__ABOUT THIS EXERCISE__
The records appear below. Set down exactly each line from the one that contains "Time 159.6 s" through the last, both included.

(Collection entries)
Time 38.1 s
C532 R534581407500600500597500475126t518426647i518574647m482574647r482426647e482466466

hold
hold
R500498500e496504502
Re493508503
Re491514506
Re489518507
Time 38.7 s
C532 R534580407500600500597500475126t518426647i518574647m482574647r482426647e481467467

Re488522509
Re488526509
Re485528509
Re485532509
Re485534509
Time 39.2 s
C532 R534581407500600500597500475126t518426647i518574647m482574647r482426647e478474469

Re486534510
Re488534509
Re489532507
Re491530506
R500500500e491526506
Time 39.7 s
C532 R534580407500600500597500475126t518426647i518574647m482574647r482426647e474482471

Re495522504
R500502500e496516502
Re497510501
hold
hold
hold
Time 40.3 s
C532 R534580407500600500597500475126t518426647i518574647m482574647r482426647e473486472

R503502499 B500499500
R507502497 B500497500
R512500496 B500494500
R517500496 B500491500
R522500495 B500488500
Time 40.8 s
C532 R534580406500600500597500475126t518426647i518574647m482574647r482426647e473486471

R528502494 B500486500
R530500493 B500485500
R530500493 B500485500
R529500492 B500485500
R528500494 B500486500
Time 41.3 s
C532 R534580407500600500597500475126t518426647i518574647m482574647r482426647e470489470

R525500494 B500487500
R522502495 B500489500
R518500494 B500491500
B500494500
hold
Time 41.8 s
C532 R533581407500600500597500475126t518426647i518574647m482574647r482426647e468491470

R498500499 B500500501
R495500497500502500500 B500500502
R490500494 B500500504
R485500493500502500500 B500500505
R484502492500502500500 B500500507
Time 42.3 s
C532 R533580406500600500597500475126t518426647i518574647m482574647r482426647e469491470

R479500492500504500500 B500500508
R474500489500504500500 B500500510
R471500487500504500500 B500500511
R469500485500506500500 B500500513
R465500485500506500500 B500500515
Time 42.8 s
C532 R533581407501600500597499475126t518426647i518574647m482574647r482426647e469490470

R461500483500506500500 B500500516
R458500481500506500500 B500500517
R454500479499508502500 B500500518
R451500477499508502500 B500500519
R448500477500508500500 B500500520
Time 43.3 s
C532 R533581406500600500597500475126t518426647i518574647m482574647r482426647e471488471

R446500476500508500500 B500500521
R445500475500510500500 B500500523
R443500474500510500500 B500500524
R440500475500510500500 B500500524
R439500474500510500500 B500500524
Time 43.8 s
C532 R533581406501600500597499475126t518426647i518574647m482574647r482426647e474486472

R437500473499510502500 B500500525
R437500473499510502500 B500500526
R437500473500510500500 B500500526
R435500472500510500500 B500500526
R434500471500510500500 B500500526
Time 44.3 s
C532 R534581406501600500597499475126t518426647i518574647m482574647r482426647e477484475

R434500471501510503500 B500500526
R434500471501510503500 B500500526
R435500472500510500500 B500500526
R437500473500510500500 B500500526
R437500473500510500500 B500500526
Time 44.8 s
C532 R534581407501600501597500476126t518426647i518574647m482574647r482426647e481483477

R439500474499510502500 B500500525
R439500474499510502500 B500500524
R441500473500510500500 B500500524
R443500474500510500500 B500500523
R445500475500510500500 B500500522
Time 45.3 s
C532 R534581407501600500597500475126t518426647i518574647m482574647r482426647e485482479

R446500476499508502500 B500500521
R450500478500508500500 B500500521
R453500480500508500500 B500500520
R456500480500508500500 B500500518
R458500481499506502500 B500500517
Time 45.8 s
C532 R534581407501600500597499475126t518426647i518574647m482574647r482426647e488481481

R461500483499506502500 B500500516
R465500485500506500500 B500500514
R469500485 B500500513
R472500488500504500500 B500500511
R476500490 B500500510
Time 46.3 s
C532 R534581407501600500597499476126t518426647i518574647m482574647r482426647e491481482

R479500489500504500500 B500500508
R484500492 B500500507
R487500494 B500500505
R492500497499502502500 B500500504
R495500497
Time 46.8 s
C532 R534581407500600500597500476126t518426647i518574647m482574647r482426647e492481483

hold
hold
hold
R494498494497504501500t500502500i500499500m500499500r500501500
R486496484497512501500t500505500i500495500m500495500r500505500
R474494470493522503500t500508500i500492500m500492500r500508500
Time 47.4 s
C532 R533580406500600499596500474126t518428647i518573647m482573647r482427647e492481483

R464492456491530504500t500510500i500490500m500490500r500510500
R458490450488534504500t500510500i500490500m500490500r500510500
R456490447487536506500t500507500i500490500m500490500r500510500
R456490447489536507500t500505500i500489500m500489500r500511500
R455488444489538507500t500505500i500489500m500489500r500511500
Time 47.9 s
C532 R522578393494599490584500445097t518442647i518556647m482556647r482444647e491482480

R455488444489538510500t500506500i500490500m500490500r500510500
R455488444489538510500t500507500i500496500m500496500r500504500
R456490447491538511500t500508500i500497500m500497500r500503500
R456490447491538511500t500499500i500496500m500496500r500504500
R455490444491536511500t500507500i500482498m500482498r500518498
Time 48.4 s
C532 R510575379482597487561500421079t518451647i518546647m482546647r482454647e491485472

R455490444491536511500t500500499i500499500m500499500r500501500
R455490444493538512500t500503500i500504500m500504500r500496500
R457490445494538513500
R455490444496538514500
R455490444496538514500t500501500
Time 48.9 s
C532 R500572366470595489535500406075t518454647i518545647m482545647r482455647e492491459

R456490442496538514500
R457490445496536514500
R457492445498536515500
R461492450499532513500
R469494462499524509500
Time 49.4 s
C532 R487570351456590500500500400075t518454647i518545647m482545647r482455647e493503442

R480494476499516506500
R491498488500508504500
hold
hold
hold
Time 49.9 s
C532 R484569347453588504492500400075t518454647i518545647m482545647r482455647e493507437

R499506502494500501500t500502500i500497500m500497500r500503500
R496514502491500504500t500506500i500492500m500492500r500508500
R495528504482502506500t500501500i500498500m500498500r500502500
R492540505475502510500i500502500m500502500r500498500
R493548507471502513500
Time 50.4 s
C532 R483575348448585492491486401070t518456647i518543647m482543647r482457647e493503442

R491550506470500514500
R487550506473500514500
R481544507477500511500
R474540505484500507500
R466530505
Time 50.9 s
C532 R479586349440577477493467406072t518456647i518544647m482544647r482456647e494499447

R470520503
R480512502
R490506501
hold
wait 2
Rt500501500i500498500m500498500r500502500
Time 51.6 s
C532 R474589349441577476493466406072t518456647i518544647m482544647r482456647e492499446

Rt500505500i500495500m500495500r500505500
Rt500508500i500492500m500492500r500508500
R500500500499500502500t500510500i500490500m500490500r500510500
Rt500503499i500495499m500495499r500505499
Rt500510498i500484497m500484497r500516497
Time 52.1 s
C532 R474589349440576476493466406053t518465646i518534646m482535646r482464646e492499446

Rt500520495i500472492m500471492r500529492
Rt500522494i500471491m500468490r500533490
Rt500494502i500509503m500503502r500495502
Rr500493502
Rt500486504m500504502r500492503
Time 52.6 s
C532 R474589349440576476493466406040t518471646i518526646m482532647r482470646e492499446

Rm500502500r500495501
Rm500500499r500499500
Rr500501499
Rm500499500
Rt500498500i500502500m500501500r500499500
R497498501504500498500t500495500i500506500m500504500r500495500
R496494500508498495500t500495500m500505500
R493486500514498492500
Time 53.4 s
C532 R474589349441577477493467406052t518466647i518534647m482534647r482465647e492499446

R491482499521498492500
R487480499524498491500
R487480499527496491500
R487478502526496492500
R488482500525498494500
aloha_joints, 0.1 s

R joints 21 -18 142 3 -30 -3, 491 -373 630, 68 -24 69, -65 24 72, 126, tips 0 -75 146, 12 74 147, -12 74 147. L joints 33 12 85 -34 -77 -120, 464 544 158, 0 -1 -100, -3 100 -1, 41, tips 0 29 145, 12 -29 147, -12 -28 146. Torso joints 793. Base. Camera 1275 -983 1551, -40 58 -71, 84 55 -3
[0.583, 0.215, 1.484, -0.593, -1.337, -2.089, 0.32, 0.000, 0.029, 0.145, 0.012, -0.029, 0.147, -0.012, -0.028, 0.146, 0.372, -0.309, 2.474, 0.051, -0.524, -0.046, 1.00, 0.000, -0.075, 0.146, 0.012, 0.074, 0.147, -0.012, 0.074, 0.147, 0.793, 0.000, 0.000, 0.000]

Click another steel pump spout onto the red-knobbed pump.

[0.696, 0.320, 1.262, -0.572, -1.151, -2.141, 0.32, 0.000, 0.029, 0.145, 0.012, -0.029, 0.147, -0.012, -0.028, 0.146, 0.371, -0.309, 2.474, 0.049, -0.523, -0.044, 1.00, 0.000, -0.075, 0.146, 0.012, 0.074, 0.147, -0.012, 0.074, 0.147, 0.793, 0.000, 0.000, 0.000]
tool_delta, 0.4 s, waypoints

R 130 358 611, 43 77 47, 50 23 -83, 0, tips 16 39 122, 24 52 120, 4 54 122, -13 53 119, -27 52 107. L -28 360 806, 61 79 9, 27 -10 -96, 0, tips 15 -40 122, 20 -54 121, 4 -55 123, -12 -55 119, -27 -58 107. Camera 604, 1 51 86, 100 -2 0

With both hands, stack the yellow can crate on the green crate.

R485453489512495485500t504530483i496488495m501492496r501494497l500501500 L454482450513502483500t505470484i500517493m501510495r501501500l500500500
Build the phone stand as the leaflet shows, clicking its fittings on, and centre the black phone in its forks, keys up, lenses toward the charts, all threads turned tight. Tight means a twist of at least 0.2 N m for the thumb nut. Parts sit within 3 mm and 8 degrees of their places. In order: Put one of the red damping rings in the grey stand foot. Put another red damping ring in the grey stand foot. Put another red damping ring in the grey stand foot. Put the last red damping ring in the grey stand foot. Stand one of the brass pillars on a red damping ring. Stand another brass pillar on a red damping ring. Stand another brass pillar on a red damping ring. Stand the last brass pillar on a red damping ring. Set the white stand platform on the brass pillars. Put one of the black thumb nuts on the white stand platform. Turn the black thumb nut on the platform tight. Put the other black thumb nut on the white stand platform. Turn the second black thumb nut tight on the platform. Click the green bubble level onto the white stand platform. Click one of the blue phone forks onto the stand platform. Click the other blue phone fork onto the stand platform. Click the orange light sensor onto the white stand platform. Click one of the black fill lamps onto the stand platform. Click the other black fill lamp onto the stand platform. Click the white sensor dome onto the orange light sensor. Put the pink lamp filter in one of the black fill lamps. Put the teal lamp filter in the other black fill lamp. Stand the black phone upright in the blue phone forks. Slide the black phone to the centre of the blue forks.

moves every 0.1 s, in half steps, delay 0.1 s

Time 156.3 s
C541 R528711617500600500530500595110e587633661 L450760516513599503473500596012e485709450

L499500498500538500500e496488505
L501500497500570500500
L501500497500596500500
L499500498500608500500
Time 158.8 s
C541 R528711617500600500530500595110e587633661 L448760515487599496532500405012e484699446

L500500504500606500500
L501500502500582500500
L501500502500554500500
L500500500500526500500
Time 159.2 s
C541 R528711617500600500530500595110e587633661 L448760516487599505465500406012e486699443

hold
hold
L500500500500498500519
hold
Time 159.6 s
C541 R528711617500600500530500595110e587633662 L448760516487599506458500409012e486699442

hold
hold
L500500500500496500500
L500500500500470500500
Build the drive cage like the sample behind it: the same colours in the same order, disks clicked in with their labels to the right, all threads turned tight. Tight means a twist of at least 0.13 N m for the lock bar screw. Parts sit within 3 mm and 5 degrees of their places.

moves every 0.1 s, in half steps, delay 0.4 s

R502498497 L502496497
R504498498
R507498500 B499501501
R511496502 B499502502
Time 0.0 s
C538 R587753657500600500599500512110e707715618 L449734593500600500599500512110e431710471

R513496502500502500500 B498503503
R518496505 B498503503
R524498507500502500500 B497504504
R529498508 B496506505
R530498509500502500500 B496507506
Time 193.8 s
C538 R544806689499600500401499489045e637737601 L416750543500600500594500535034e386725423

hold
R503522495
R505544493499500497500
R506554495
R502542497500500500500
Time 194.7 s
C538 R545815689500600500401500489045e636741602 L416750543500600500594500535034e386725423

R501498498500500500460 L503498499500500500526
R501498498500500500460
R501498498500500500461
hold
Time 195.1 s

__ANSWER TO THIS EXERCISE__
Time 159.6 s
C541 R528711617500600500530500595110e587633662 L448760516487599506458500409012e486699442

hold
hold
L500500500500496500500
L500500500500470500500
Build the drive cage like the sample behind it: the same colours in the same order, disks clicked in with their labels to the right, all threads turned tight. Tight means a twist of at least 0.13 N m for the lock bar screw. Parts sit within 3 mm and 5 degrees of their places.

moves every 0.1 s, in half steps, delay 0.4 s

R502498497 L502496497
R504498498
R507498500 B499501501
R511496502 B499502502
Time 0.0 s
C538 R587753657500600500599500512110e707715618 L449734593500600500599500512110e431710471

R513496502500502500500 B498503503
R518496505 B498503503
R524498507500502500500 B497504504
R529498508 B496506505
R530498509500502500500 B496507506
Time 193.8 s
C538 R544806689499600500401499489045e637737601 L416750543500600500594500535034e386725423

hold
R503522495
R505544493499500497500
R506554495
R502542497500500500500
Time 194.7 s
C538 R545815689500600500401500489045e636741602 L416750543500600500594500535034e386725423

R501498498500500500460 L503498499500500500526
R501498498500500500460
R501498498500500500461
hold
Time 195.1 s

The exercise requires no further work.